El arquitecto que revolucionó España está enterrado en Cantabria: ¿lo conocías?
Maliaño, una localidad perteneciente al municipio de Camargo, en Cantabria, alberga un legado histórico y cultural que lo conecta directamente con uno de los arquitectos más destacados del Renacimiento español: Juan de Herrera. Este pequeño enclave, ubicado a pocos kilómetros de Santander, es conocido por su cercanía a la costa y su importancia histórica en la región, pero también por ser el lugar donde descansan los restos de uno de los máximos exponentes de la arquitectura renacentista hispana.
Maliaño es un núcleo urbano que forma parte del área metropolitana de Santander. Aunque en la actualidad es conocido por su proximidad al Aeropuerto Seve Ballesteros y su carácter residencial, sus raíces se remontan a tiempos medievales, cuando se convirtió en una zona importante para la hidalguía cántabra. Entre sus tesoros históricos destaca la iglesia de San Juan Bautista, donde se encuentra enterrado Juan de Herrera, uno de los arquitectos más influyentes de la España renacentista.
Juan de Herrera: Vida y legado
Nacido en Roiz (Cantabria) en 1530, en el seno de una familia de hidalgos, Juan de Herrera destacó desde joven por su talento en la matemática, la geometría y el diseño arquitectónico. Aunque su familia gozaba de una posición acomodada, su nacimiento fuera del matrimonio le causó desprecio por parte de sus parientes. Sin embargo, esto no le impidió alcanzar la grandeza.
Herrera se convirtió en un arquitecto esencial en la corte de Felipe II, siendo el responsable de obras emblemáticas como el Monasterio de El Escorial, considerado uno de los máximos exponentes de la arquitectura renacentista en España. Sus diseños se caracterizaban por una marcada simplicidad geométrica, austeridad decorativa y una majestuosa sobriedad que lo convirtieron en el precursor del llamado estilo herreriano.
El Escorial: Su obra cumbre
Juan de Herrera asumió la dirección de las obras de El Escorial tras el fallecimiento de su maestro, Juan Bautista de Toledo.
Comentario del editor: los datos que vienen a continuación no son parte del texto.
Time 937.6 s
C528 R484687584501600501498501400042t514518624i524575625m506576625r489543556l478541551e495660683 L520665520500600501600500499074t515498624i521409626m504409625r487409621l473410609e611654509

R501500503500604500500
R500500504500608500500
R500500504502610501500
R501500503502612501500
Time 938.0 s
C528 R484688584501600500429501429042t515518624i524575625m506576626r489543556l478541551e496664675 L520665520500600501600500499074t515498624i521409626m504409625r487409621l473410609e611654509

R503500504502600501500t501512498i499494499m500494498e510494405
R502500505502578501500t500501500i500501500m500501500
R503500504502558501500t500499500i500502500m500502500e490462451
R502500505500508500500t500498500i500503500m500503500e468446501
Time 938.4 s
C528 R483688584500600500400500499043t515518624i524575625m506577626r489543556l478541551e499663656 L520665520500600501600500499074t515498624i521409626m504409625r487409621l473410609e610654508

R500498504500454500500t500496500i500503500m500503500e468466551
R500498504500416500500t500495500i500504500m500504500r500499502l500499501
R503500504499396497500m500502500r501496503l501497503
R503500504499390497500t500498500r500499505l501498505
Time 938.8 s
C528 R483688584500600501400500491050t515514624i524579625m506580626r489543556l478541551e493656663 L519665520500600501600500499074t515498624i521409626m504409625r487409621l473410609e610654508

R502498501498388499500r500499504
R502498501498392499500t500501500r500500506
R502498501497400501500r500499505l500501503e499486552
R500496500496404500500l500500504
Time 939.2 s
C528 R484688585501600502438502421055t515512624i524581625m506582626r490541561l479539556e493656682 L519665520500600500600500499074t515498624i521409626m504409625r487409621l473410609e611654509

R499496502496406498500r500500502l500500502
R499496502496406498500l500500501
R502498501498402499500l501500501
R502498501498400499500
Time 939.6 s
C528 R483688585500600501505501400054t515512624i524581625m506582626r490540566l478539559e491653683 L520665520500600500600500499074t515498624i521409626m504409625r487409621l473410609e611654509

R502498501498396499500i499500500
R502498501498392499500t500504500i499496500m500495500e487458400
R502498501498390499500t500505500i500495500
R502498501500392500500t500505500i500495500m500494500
En esta monumental construcción, Herrera redefinió el proyecto, simplificando los planes originales y añadiendo elementos que marcarían su estilo personal:
- Simplificación geométrica: Introdujo líneas claras y formas básicas, eliminando detalles innecesarios.
- Cambios estructurales: Redujo el número de torres, añadió patios y reorganizó la estructura de la basílica.
- Diseño de la biblioteca: Creó un espacio único que se convertiría en un símbolo del conocimiento y el humanismo de la época.
Tras dos décadas trabajando en este proyecto, dejó su finalización en manos de su discípulo Juan de Mora, quien colocó la última piedra en 1584.
El regreso a Maliaño
En 1594, Juan de Herrera cayó gravemente enfermo y se retiró del trabajo activo. Falleció en Madrid el 15 de enero de 1597. Aunque inicialmente fue enterrado en la iglesia de San Nicolás de los Servitas en Madrid, su voluntad, expresada en su testamento de 1584, fue ser enterrado en Maliaño, donde su familia tenía raíces profundas. Así, sus restos fueron trasladados a la iglesia de San Juan Bautista, que aún conserva su tumba.
La elección de Maliaño como lugar de descanso final refleja el vínculo emocional de Herrera con su tierra natal y sus raíces familiares, a pesar de los conflictos que marcaron su infancia.
La Iglesia de San Juan Bautista: Un tesoro de Maliaño
La iglesia de San Juan Bautista, ubicada en el centro de Maliaño, no solo es un lugar de culto, sino también un espacio de gran valor histórico y cultural. En su interior, los visitantes pueden encontrar la tumba de Juan de Herrera, un lugar que rinde homenaje a uno de los grandes genios del Renacimiento.
La figura de Juan de Herrera trasciende su obra arquitectónica. Su estilo austero y monumental influyó en la arquitectura española durante siglos, y su conexión con Cantabria lo convierte en un símbolo de la rica historia cultural de la región. Maliaño, con su modesta pero significativa iglesia, es hoy un punto de referencia para quienes deseen conocer más sobre este arquitecto cuya influencia se extiende hasta nuestros días.
Visitar Maliaño y la tumba de Juan de Herrera es una oportunidad única para sumergirse en la historia de uno de los grandes maestros del Renacimiento, cuyo espíritu permanece vivo en las líneas geométricas y majestuosas de sus creaciones.